Operation Tips and Techniques
This document section provides advice about ways to use OpCon and the IBM i Agent toolkit to automate IBM i operations. Details about how to use the IBM i toolkit components referenced in this section may be found in other topics of this document.
Monitoring for IBM i Jobs in MSGW Status
IBM discontinued its Navigator Monitor support for Job Status monitoring as it began distribution of its all-new IBM Navigator for i. The former solution proposed by SMA for interconnecting that type of Job Status monitor with the OpCon Agent for IBM i is no longer supported by IBM.
SMA has replaced the IBM solution with the Agent's own "Job Status Monitor" server job. The LSAM server job name is JOBSTS. This service is optional and it will only be started automatically if the LSAM Administrator sets the LSAM control that requests this service.
This document section offers suggestions about ways that clients of SMA Technologies can engage the IBM i LSAM Job Status Monitors for the purpose of detecting any jobs in selected IBM i subsystems that are stuck in MSGW status. It describes how to configure a Job Status Monitor to generate a message that can be intercepted by the IBM i LSAM Message Management facility, from which many forms of notification and response can be generated, including OpCon Event commands.
JOBSTS Server Implementation Outline
The strategy recommended by this document is to configure and start the IBM i LSAM Job Status Monitor server.
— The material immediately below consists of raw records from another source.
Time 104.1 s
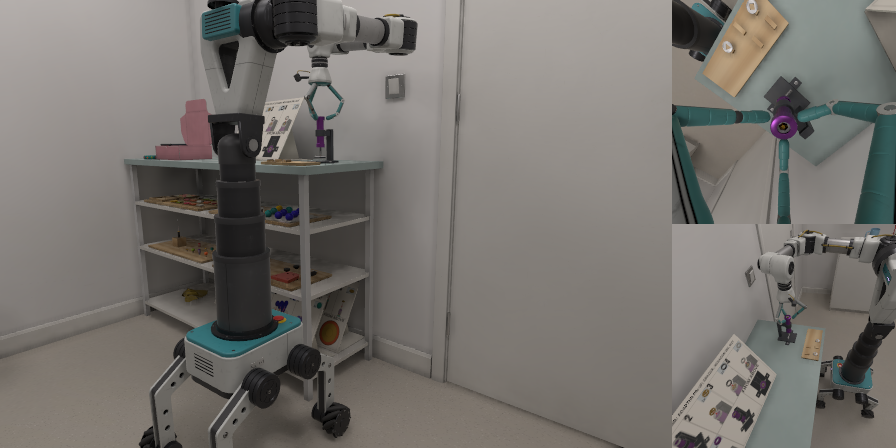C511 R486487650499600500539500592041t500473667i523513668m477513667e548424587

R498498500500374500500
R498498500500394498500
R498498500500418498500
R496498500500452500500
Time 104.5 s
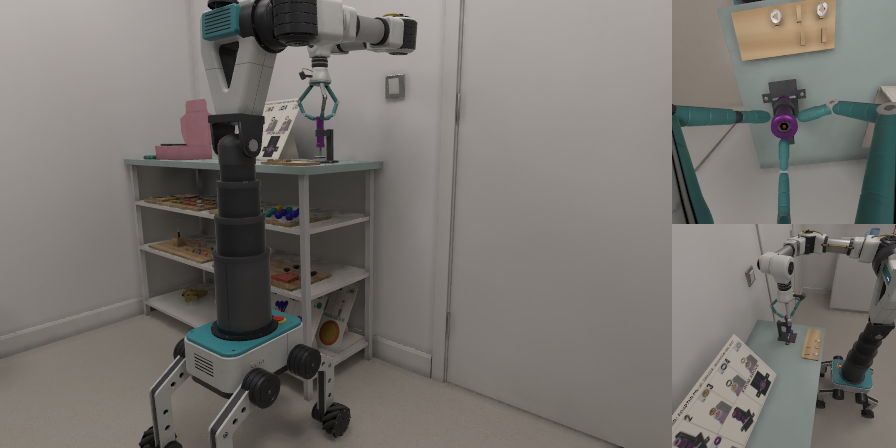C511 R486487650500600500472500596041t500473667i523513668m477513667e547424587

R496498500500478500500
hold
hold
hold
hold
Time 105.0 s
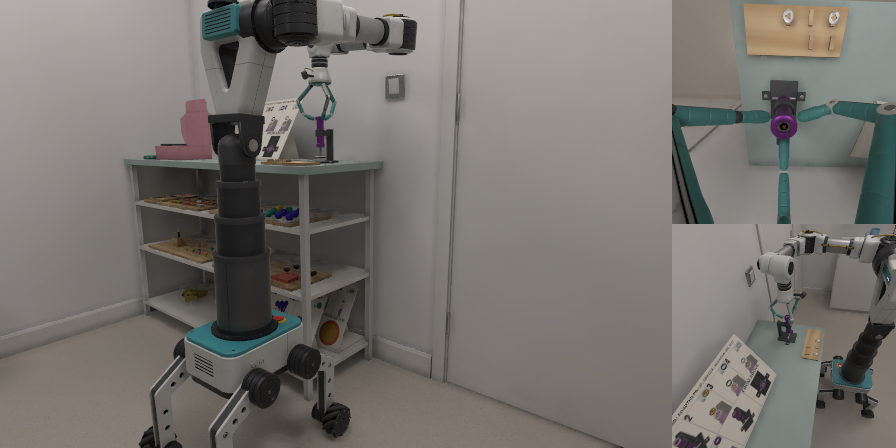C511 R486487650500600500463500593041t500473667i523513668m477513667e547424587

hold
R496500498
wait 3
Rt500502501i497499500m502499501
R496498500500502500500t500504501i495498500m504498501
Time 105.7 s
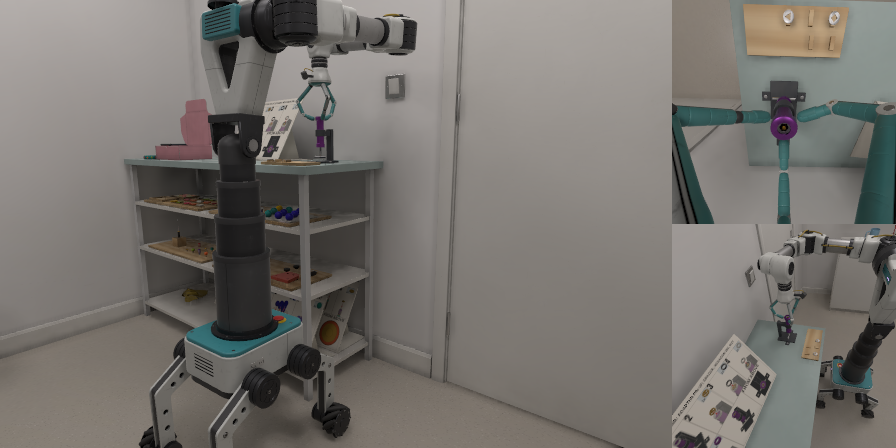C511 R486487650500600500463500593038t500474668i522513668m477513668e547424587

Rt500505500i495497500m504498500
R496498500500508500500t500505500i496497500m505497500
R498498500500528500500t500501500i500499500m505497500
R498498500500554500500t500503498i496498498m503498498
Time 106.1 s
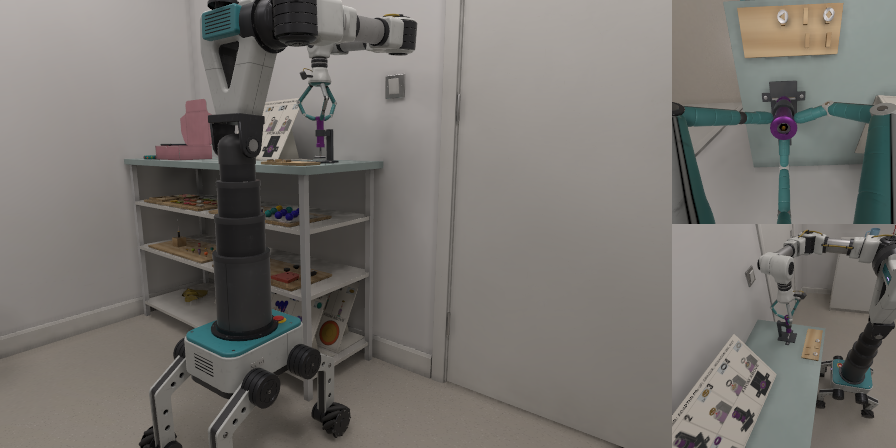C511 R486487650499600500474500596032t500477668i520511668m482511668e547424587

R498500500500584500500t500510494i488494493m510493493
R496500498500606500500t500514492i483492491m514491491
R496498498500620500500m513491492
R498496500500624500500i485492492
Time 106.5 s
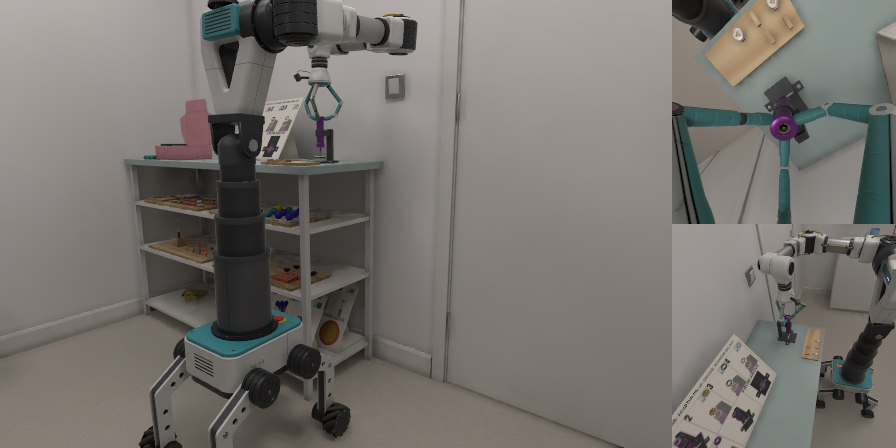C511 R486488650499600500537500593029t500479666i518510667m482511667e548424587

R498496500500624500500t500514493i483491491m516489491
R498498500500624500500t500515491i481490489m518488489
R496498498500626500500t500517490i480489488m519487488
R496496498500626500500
If a job is found in one of the pre-registered IBM i subsystemw with a status of "MSGW", a readily identifiable message will be sent to QSYSOPR. Subsequently, an IBM i LSAM Message Management Parameter record can be configured to recognize this unique message, and attached Capture Rules and Response Rules can capture and communicate specific information about the job. The Response Rules can be used to initiate OpCon services such as notifications and triggers to launch automated OpCon Schedules that might perform error recovery mesures, for example.
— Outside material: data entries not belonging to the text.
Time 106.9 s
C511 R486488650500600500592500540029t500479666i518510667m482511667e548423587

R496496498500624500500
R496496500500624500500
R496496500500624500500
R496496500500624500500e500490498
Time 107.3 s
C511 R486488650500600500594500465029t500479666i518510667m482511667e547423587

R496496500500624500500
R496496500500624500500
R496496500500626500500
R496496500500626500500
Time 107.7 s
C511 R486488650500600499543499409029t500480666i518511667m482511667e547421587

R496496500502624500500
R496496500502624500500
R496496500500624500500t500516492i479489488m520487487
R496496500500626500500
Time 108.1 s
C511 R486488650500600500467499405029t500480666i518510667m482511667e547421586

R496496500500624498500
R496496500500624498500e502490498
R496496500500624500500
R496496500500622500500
The general purposes anticipated by this strategy include:
- The client operations staff and/or administrators can be aggressively notified when any jobs are stuck in the MSGW status.
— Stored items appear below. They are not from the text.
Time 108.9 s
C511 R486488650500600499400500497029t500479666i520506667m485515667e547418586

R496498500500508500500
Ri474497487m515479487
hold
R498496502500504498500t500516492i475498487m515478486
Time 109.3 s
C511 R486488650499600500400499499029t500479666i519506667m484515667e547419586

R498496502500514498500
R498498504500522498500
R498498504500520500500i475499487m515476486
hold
- As each MSGW event is detected, the client may wish to implement new Message Management rules that can answer and/or respond to the specific messages that are discovered during follow-up research that is initiated by each Monitor event.
- As a result, there should be fewer jobs that are actually stuck, since the IBM i LSAM and OpCon can answer inquiry messages and possibly also initiate self-healing procedures to recover from the anticipated error condition.
The activities required to implement this strategy include:
- Configure the Job Status Monitor.
- See the following descriptions of the LSAM menu options and the screens used to maintain the JOBSTS server features.
- Using option 7 in the Job Status Monitor sub-menu, it is necessary to change the auto-start option to a value of 'Y' to enable automating starting and stopping of this LSAM server job at the same time as other LSAM server jobs are being managed.
- Choose an estimated Activity poll interval, depending on how aggressive the monitor operations should be.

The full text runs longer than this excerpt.